Have you noticed in the society pictures that everyone has the same open-mouth, upper-teeth smile?

That’s because a favorite cosmetic procedure is the snapping on of six to eight upper veneers at $2,000 a pop. The socialites want to show off those upper beauties and thus have trained themselves to lift that upper lip and hold it.

If you lack megabucks, you practically can do it yourself with over-the-counter products. Have you been to the drugstore lately? The dental aisle used to be toothbrushes, toothpaste and floss.

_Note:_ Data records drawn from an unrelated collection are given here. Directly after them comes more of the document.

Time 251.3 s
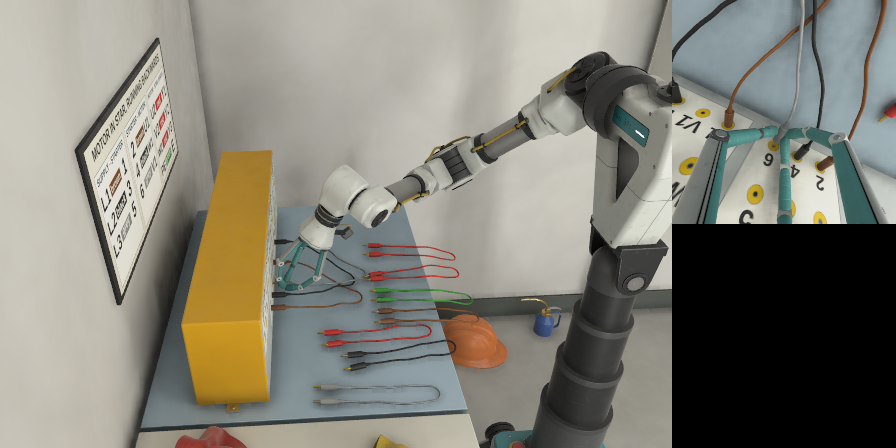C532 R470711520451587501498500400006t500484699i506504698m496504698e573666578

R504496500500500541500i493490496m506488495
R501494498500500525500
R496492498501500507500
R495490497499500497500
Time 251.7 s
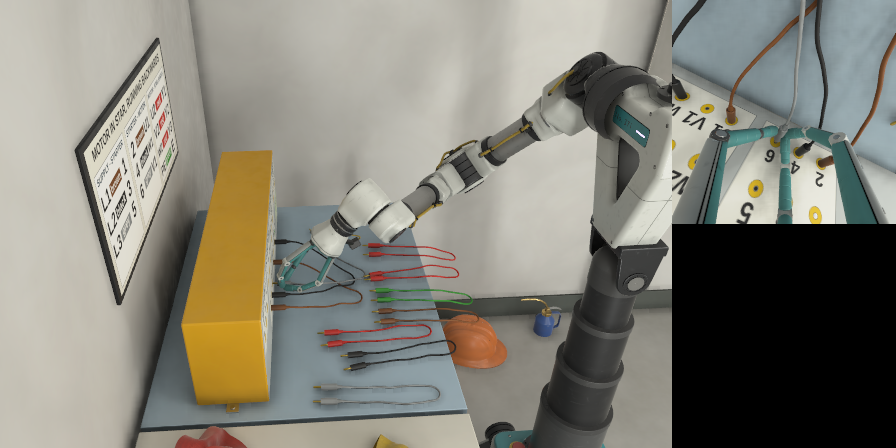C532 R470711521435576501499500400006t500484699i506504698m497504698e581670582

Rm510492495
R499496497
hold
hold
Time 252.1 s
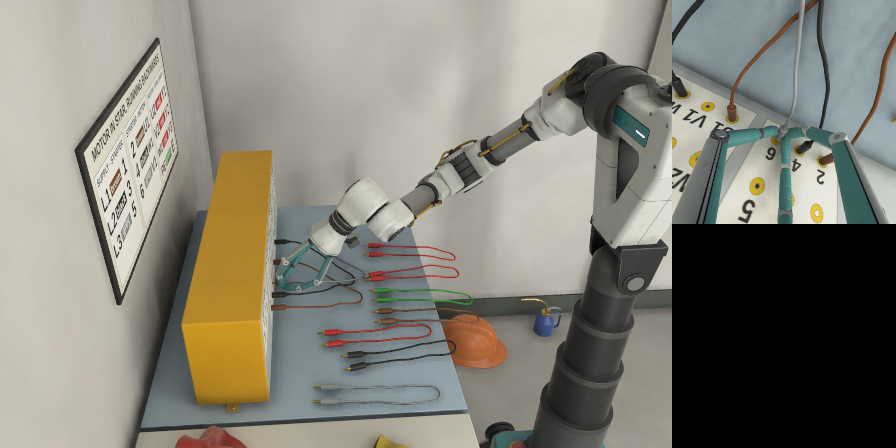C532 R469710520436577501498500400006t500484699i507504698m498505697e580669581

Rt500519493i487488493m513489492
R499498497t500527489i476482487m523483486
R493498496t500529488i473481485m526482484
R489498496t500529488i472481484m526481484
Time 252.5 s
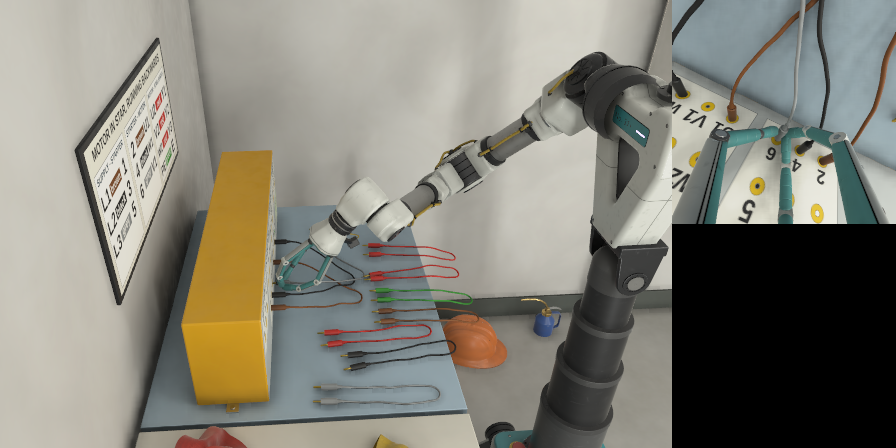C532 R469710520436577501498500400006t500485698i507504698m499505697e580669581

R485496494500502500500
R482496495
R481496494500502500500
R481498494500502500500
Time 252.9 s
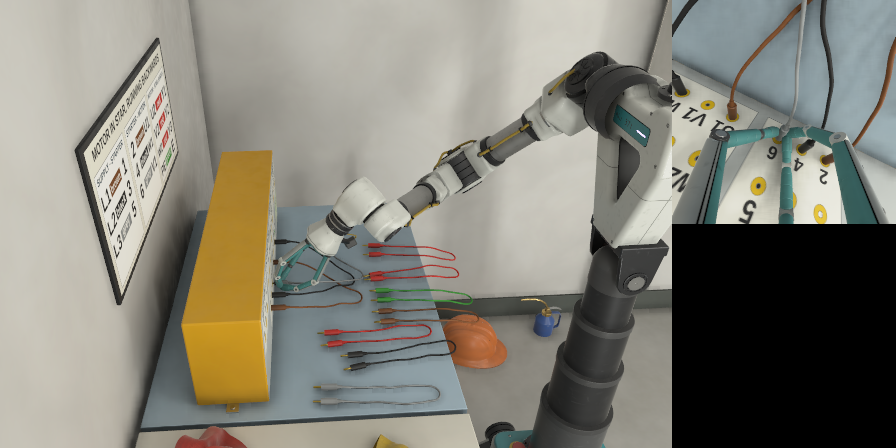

Now those come in dozens of brands, sizes, shapes, colors and stripes. And now there also are pastes, ultrasonic cleaners, electronic brushes, curved and rounded tongue scrapers, mouthwashes, brighteners, anti-plaque solutions, cool mint power pack oral care strips, enamel restorers, age defiers, gum stimulators, whitening strips and peroxide gels. Whiteners come in 15-minute, one-hour, two-hour, 24-hour and two-week varieties.

It confuses me, and now it even frightens me. On my latest trip down the aisle I saw metal picks, probes, scalers and resins for fixing your own cavities and materials to seal your own crowns.

I haven’t spotted any dental drills, lasers or home X-ray machines, but I’m keeping an eye out. I expect some entrepreneur eventually will sell a dental bit that fits in a home drill.

Take good care of yourself. In this era of expensive out-of-pocket cosmetic care and stingy managed care, you have no other choice.

Besides, even if spending $10,000 to $20,000 on new teeth leaves you feeling unhappy, you’ll always want to smile.

Dr. Glueck of Newport Beach comments on medical, legal and ethical issues.